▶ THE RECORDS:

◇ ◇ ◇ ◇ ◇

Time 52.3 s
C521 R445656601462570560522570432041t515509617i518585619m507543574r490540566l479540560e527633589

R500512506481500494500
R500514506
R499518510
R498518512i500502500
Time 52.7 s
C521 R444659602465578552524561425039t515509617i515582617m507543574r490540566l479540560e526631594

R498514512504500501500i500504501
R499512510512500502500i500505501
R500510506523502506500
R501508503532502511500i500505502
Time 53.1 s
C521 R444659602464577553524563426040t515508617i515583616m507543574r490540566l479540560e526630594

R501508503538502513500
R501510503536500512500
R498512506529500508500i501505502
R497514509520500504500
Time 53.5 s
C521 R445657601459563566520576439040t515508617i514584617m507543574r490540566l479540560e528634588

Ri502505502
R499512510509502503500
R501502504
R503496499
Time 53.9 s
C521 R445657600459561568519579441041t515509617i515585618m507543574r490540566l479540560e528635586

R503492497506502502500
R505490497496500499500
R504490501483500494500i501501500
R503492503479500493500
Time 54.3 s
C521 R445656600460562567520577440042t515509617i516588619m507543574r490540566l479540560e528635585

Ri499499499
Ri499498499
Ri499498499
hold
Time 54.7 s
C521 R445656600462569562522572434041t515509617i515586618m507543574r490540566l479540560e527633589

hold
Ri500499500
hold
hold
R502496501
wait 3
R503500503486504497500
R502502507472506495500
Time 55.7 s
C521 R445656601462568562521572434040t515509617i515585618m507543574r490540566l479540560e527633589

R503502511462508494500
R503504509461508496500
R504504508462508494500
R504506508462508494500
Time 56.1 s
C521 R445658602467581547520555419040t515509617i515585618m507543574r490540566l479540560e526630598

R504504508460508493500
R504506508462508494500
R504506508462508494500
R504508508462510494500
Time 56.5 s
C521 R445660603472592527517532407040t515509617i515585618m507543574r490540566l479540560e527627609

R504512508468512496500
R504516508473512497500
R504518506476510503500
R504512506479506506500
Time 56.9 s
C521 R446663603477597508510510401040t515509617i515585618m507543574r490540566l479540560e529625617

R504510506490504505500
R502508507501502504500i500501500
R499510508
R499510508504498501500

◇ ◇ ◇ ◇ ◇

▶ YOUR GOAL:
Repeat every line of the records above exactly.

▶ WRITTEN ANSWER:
Time 52.3 s
C521 R445656601462570560522570432041t515509617i518585619m507543574r490540566l479540560e527633589

R500512506481500494500
R500514506
R499518510
R498518512i500502500
Time 52.7 s
C521 R444659602465578552524561425039t515509617i515582617m507543574r490540566l479540560e526631594

R498514512504500501500i500504501
R499512510512500502500i500505501
R500510506523502506500
R501508503532502511500i500505502
Time 53.1 s
C521 R444659602464577553524563426040t515508617i515583616m507543574r490540566l479540560e526630594

R501508503538502513500
R501510503536500512500
R498512506529500508500i501505502
R497514509520500504500
Time 53.5 s
C521 R445657601459563566520576439040t515508617i514584617m507543574r490540566l479540560e528634588

Ri502505502
R499512510509502503500
R501502504
R503496499
Time 53.9 s
C521 R445657600459561568519579441041t515509617i515585618m507543574r490540566l479540560e528635586

R503492497506502502500
R505490497496500499500
R504490501483500494500i501501500
R503492503479500493500
Time 54.3 s
C521 R445656600460562567520577440042t515509617i516588619m507543574r490540566l479540560e528635585

Ri499499499
Ri499498499
Ri499498499
hold
Time 54.7 s
C521 R445656600462569562522572434041t515509617i515586618m507543574r490540566l479540560e527633589

hold
Ri500499500
hold
hold
R502496501
wait 3
R503500503486504497500
R502502507472506495500
Time 55.7 s
C521 R445656601462568562521572434040t515509617i515585618m507543574r490540566l479540560e527633589

R503502511462508494500
R503504509461508496500
R504504508462508494500
R504506508462508494500
Time 56.1 s
C521 R445658602467581547520555419040t515509617i515585618m507543574r490540566l479540560e526630598

R504504508460508493500
R504506508462508494500
R504506508462508494500
R504508508462510494500
Time 56.5 s
C521 R445660603472592527517532407040t515509617i515585618m507543574r490540566l479540560e527627609

R504512508468512496500
R504516508473512497500
R504518506476510503500
R504512506479506506500
Time 56.9 s
C521 R446663603477597508510510401040t515509617i515585618m507543574r490540566l479540560e529625617

R504510506490504505500
R502508507501502504500i500501500
R499510508
R499510508504498501500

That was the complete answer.